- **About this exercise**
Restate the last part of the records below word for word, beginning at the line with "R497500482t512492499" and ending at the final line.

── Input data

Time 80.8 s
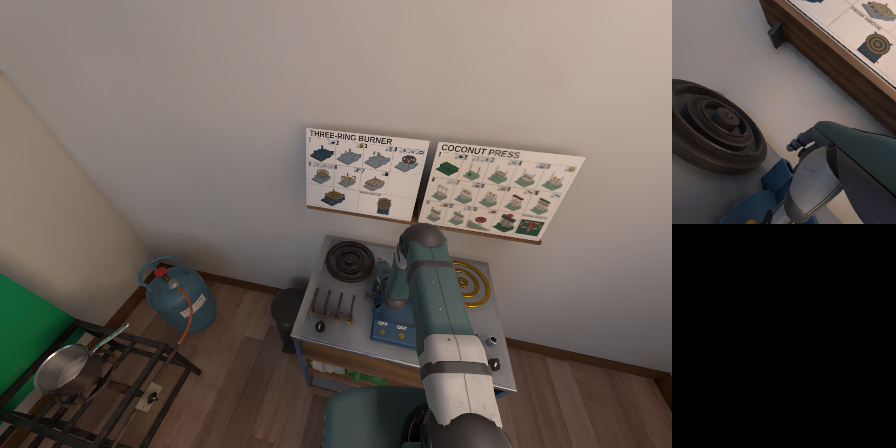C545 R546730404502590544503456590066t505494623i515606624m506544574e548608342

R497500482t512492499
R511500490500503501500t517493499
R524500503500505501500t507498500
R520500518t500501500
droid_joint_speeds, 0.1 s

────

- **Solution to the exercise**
R497500482t512492499
R511500490500503501500t517493499
R524500503500505501500t507498500
R520500518t500501500
droid_joint_speeds, 0.1 s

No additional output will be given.